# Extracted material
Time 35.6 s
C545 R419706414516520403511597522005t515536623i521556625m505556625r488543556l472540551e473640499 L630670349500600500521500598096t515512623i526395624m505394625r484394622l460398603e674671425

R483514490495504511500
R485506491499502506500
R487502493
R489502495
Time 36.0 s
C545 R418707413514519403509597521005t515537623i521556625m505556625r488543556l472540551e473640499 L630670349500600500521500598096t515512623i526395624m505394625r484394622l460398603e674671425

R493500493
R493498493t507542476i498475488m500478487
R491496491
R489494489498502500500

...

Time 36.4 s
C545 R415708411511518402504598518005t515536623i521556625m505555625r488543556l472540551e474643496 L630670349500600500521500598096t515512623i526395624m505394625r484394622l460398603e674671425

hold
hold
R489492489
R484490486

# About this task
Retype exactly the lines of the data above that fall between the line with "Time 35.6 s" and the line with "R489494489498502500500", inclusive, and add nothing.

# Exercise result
Time 35.6 s
C545 R419706414516520403511597522005t515536623i521556625m505556625r488543556l472540551e473640499 L630670349500600500521500598096t515512623i526395624m505394625r484394622l460398603e674671425

R483514490495504511500
R485506491499502506500
R487502493
R489502495
Time 36.0 s
C545 R418707413514519403509597521005t515537623i521556625m505556625r488543556l472540551e473640499 L630670349500600500521500598096t515512623i526395624m505394625r484394622l460398603e674671425

R493500493
R493498493t507542476i498475488m500478487
R491496491
R489494489498502500500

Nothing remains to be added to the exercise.